Base Case: For $\left|\mathbf{V}\right|=1$, there are no edges, so $\left|\mathbf{E}\right|=0=1-1$.

Inductive Step: Assume the statement is true for a tree with $n$ vertices, i.e., it has $n-1$ edges. Consider adding a new vertex $v$ to the tree. To maintain the tree properties, $v$ must be connected to exactly one existing vertex, adding one new edge. Thus, the new tree has $n+1$ vertices and $n$ edges, maintaining the property $\left|\mathbf{E}\right|=\left|\mathbf{V}\right|-1$.

Hence, by induction, the proposition is proved.

Question 3

Given an undirected graph $\mathbf{G}(\mathbf{V},\mathbf{E})$ and a set of edges $\mathbf{T}\subseteq \mathbf{E}$, the graph $\mathbf{S}(\mathbf{V},\mathbf{T})$ is called a spanning tree, if $\mathbf{S}$ is a tree. Among all spanning trees of a weighted graph, those with the minimum sum of weights are called minimum spanning trees. Show a minimum spanning tree of the following graph.

graph TD;
    A(( )) ---|5| B(( ));
    A(( )) ---|2| C(( ));
    B(( )) ---|7| C(( ));
    B(( )) ---|4| D(( ));
    B(( )) ---|8| E(( ));
    C(( )) ---|9| E(( ));
    D(( )) ---|4| E(( ));

Solution

To find the minimum spanning tree, we can use Kruskal’s algorithm or Prim’s algorithm. Here, we will use Kruskal’s algorithm.

1. Sort the edges by weight:

   • A-C (2)
   • B-D (4)
   • D-E (4)
   • A-B (5)
   • B-C (7)
   • B-E (8)
   • C-E (9)

2. Select edges in order of weight, ensuring no cycles are formed:

   • A-C (2)
   • B-D (4)
   • D-E (4)
   • A-B (5)

Thus, the minimum spanning tree includes edges A-C, B-D, D-E, and A-B.

Question 4

Assume that $\mathbf{S}(\mathbf{V},\mathbf{T})$ and ${\mathbf{S}}^{\prime }(\mathbf{V},{\mathbf{T}}^{\prime })$ are different spanning trees of graph $\mathbf{G}$. Prove the following proposition: For any edge ${\mathbf{e}}^{\prime }\in {\mathbf{T}}^{\prime }-\mathbf{T}$, there is an edge $\mathbf{e}\in \mathbf{T}-{\mathbf{T}}^{\prime }$ such that $(\mathbf{T}-\{\mathbf{e}\})\cup \{{\mathbf{e}}^{\prime }\}$ forms a spanning tree.

Solution

Given two different spanning trees $\mathbf{S}(\mathbf{V},\mathbf{T})$ and ${\mathbf{S}}^{\prime }(\mathbf{V},{\mathbf{T}}^{\prime })$ of graph $\mathbf{G}$, and an edge ${\mathbf{e}}^{\prime }\in {\mathbf{T}}^{\prime }-\mathbf{T}$, consider adding ${\mathbf{e}}^{\prime }$ to $\mathbf{S}(\mathbf{V},\mathbf{T})$. This addition creates exactly one cycle, since $\mathbf{S}(\mathbf{V},\mathbf{T})$ is initially acyclic.

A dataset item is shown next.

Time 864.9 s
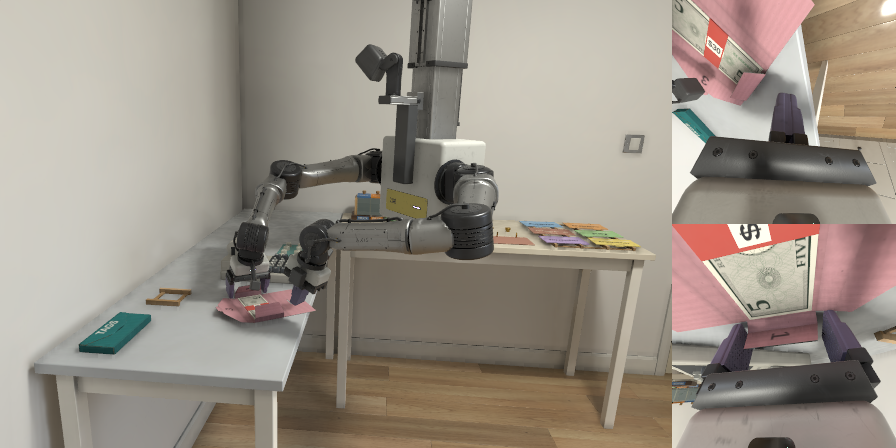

In this cycle, there must be at least one edge $\mathbf{e}$ that is in $\mathbf{T}$ but not in ${\mathbf{T}}^{\prime }$ (because if every edge in the cycle were in $\mathbf{T}$, ${\mathbf{e}}^{\prime }$ would not be in the cycle). Removing this edge $\mathbf{e}$ from $\mathbf{T}$ breaks the cycle, restoring the tree property.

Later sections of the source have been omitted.